Corollary (intuitive version 1): FOL cannot make any difference between a given and a value derived from the givens..

I've explained above that it can. Just introduce the IsGiven predicate. It's a wild, wild claim that FOL is so restrictive a framework that it can't be used to model such a trivial piece of information.

Let S be your Sudoku theory, for a particular puzzle, that lacks the IsGiven predicate. Let S' = S + G + U where G consists solely of the IsGiven(n,r,c) predicates for the puzzle's givens, n@(r,c), and U contains formulae that depend upon the IsGiven predicate, e.g.
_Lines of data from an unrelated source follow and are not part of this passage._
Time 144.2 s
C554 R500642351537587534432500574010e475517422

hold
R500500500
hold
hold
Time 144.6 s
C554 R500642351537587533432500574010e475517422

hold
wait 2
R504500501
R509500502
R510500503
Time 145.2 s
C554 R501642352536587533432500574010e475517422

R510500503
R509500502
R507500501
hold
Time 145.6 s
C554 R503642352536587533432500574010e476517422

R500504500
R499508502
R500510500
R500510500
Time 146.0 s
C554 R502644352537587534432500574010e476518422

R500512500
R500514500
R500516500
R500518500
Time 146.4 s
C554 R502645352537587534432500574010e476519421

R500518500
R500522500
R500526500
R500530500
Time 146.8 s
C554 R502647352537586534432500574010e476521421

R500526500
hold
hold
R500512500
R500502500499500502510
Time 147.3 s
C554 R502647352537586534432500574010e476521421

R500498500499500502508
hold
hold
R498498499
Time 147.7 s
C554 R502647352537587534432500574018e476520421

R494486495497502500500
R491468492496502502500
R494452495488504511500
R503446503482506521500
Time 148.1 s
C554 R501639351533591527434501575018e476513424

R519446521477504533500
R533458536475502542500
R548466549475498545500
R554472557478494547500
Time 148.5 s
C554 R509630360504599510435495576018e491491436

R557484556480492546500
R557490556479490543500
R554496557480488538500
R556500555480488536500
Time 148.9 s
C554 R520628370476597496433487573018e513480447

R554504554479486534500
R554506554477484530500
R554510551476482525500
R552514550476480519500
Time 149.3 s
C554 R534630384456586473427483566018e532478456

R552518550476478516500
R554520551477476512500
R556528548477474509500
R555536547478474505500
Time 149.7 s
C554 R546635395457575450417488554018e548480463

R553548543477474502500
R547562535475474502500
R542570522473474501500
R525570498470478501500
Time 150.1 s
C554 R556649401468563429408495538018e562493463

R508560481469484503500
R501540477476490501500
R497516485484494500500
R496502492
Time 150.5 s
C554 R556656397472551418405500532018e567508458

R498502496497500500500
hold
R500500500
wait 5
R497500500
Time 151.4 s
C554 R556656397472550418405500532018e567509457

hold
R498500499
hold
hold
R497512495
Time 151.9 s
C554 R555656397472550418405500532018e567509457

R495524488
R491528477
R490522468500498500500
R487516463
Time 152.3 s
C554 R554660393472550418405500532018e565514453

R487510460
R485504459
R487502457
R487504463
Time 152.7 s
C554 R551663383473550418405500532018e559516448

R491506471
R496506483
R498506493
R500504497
UR-based deductions. Any formula that S can derive, S' can too, obviously. Yet S' retains knowledge of what was a given, contrary to your "intuitive version 1". The formulae in U are available to be used in S', not but in S. It makes no sense to say that a candidate n@(r,c) in S' for which IsGiven(n,r,c) does not hold can be used "exactly as if it were a given", i.e. as if IsGiven(n,r,c) were proven, by a formula in U that makes explicit use of the IsGiven predicate.

[denis_berthier]

Corollary (intuitive version 1): FOL cannot make any difference between a given and a value derived from the givens..

I've explained above that it can. Just introduce the IsGiven predicate. It's a wild, wild claim that FOL is so restrictive a framework that it can't be used to model such a trivial piece of information.

As I've never said it can't do it in your modified sense, there's nothing to reply.

[nazaz]

Proof: I'll show only that r1c1 must have 2 as a candidate at the start.
...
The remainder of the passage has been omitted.